Nie dał jej czasu na żaden komentarz.
- Londyn... To będzie się za nami ciągnąć, prawda? - mruknął, prychając krótko. - Musisz zrozumieć, że bardzo się zmieniłem. Nie jestem już tamtym facetem, którego znałaś, ale to dobrze. Wiem, że jestem w stanie cię uszczęśliwić, jeśli tylko się postaram i z całego serca chcę się starać. I chcę robić to świadomie. Właśnie dlatego nie potrafię znieść myśli, że tak łatwo daję się ponieść chwili, że mam aż tak słabą wolę, że tak szybko zapominam o tym, co naprawdę ważne. A w tym konkretnym przypadku najważniejsze jest, by decyzja o dziecku była przemyślana. Żebyśmy wiedzieli, że tego właśnie chcemy, żeby nie decydował za nas przypadek. Jasne, że możemy przestać się zabezpieczać, ale wyobrażasz sobie czekać co miesiąc na wynik testu zupełnie nie wiedząc, jakiego oczekujesz? Bo ja nie. Nie chcę tego dla nas. Wiesz, jak wyobrażam sobie chwilę, gdy znów zobaczymy te magiczne dwie kreski? W moich wyobrażeniach mamy własny dom, duży, z ogrodem i budą dla psa. I z maleńkim pokoikiem tuż obok naszej sypialni, czekającym na tego małego człowieczka.
Wszystko to wyrzucił z siebie na jednym oddechu. Zdziwiło go spokojne, kojące brzmienie własnego głosu, ale niczego po sobie nie okazał. Szybko wziął głęboki wdech, by móc jeszcze coś dodać, zanim usta kobiety znów się otworzą. Po chwili jednak zrezygnował, jedynie uśmiechając się i nikle i patrząc wyczekująco prosto w jasne oczy ukochanej.

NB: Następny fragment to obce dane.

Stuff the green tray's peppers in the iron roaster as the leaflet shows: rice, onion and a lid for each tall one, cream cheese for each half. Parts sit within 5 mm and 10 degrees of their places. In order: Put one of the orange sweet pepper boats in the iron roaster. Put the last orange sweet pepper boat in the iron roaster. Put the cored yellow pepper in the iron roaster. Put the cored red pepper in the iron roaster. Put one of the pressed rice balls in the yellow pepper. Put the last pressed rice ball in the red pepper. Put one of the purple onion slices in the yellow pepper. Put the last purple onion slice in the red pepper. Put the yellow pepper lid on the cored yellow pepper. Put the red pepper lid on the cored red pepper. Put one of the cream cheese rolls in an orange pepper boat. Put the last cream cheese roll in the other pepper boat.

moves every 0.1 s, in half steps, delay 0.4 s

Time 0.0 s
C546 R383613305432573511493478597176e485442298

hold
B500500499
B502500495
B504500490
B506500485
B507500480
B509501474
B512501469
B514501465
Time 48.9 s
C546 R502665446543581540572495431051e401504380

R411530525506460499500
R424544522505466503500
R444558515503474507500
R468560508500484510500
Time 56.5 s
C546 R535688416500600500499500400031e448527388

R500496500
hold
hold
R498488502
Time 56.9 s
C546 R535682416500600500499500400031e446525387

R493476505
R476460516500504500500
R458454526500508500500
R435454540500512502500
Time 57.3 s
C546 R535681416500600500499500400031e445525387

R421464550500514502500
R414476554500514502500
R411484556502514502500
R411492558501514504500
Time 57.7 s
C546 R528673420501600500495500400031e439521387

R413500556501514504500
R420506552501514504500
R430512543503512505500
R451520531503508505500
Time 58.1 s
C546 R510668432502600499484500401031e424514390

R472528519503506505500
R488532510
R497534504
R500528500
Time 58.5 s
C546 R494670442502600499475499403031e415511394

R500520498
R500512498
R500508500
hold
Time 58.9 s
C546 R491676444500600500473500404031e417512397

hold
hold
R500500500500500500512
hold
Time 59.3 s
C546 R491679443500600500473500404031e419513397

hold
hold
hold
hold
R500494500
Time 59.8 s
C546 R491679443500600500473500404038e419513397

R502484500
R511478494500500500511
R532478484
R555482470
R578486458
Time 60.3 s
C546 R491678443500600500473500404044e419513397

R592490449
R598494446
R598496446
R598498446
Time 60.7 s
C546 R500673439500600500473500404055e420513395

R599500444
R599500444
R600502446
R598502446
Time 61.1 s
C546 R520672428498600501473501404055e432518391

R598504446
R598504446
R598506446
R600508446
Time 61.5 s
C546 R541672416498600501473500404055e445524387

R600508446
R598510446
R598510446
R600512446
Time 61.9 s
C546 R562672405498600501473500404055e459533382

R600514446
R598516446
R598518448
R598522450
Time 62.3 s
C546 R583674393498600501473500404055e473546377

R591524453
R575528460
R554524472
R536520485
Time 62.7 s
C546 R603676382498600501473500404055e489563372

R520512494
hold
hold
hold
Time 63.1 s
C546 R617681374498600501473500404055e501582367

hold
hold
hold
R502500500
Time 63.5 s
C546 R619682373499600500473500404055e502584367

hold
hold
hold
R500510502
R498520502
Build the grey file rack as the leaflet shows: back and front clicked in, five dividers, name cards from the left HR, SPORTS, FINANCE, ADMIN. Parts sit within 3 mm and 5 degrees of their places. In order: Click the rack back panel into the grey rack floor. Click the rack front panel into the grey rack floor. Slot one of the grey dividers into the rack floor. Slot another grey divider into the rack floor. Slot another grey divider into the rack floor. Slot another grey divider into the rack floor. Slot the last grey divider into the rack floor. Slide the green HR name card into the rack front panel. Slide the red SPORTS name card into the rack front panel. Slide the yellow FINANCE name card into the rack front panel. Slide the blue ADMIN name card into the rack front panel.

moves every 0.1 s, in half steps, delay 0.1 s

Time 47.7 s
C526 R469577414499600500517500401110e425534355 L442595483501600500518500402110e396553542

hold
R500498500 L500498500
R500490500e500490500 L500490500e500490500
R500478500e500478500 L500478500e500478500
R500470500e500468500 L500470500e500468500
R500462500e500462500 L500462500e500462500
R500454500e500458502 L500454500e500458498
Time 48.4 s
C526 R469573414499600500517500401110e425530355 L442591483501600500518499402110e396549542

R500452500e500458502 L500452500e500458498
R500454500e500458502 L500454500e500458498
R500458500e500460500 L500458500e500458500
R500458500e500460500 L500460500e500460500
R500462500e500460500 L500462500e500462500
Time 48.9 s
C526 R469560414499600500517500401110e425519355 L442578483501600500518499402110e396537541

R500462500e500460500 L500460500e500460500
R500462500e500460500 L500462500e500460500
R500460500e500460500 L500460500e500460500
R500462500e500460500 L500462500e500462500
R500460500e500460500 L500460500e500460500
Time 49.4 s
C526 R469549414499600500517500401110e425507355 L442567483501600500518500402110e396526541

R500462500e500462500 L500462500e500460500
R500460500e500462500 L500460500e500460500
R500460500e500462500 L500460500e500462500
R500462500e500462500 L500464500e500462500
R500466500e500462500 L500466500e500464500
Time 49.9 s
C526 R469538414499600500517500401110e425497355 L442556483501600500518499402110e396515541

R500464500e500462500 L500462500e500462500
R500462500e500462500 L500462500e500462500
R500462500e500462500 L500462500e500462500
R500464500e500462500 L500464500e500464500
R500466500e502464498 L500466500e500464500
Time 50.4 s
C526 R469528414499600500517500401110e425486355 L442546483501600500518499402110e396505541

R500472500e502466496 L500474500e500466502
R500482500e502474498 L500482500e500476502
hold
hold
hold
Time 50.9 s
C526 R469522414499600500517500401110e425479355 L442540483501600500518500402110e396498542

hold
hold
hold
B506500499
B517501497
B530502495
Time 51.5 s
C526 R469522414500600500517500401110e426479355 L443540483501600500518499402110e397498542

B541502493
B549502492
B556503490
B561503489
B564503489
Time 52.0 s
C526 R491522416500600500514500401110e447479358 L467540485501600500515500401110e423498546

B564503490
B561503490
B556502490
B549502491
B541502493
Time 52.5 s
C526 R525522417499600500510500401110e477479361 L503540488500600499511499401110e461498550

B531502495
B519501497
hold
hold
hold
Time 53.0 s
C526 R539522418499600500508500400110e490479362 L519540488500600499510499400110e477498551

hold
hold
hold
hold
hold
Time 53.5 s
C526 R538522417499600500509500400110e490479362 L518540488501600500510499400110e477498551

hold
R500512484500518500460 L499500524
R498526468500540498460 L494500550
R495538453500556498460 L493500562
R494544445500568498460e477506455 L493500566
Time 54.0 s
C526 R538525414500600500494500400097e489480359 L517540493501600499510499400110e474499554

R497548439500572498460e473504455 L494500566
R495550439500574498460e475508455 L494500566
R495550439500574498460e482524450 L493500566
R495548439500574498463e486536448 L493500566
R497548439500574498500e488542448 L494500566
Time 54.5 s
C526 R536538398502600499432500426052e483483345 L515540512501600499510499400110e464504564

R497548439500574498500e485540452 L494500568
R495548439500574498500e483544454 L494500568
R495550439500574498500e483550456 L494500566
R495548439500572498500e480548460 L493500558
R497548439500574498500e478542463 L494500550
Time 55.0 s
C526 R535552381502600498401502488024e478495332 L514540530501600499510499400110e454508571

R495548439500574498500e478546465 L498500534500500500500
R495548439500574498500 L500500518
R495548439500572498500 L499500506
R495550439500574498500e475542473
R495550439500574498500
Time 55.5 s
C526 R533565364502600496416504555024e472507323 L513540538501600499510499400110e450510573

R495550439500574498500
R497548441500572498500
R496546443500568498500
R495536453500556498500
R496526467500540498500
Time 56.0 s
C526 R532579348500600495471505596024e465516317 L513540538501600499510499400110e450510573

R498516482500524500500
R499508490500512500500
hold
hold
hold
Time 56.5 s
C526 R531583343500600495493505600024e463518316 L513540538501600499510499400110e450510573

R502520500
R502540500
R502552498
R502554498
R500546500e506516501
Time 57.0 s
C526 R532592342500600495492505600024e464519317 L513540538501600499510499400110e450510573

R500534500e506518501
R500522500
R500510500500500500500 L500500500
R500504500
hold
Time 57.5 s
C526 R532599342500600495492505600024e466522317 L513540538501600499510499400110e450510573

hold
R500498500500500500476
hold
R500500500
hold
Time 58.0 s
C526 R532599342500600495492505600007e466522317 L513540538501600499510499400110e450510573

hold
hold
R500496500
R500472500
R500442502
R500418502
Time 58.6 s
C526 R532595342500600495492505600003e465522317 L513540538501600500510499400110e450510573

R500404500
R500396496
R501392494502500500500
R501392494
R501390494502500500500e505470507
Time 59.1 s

[chyba najdłuższy monolog, jaki w życiu napisałam ;p
niestety nie ;p
bo Ty to masz szczęście, ile razy mam to jeszcze powtarzać? ;)]

Leo Rough pisze...

Najtrudniejszą część miał już za sobą, ale ulga, którą poczuł, była tylko chwilowa. Czekał jeszcze na reakcję ukochanej, bo obawiał się, że słowa znów go zdradziły, że znów powiedział coś nie tak. Z zagryzioną mocno wargą analizował raz za razem wszystko, co wypłynęło z jego ust. W momencie, w którym stwierdził, że źle zrobił, mówiąc to wszystko, spomiędzy warg kobiety wydobył się jej cichy, nieznacznie drżący głos. Otworzył szeroko oczy i dopiero wtedy dostrzegł na twarzy Spencer wszystkie targające nią emocje. Był zaskoczony, widząc, że jej tęczówki lśnią rozczuleniem, którego tak właściwie nie rozumiał, ale które sprawiło mu zaskakującą przyjemność. Kąciki jego ust uniosły się ku górze i nawet nie drgnęły przez cały ten czas, gdy brunetka mówiła. Ogarnęło go błogie rozluźnienie, mające wiele wspólnego z jej słowami. I gdy skończyła, po prostu przyciągnął ją do siebie, wtulając twarz w jej włosy.
- Nie masz za co przepraszać, Spencer. - wymamrotał, czule gładząc jej plecy. Wciąż uśmiechał się lekko, odrobinę nieśmiało, bo podświadomie przeczuwał, że to jeszcze nie wszystko. Ta rozmowa nie była póki co zakończona i ta myśl nie dawała mu spokoju, ale wiedział, że udało mu się nareszcie pokonać tę blokadę, która nie pozwalała mu mówić o sobie. Był z siebie dumny, choć to dopiero jeden raz, a żeby uznać, że nie istnieje już w ich związku problem z komunikacją, potrzebowali więcej takich chwil, w których wygrywała szczerość.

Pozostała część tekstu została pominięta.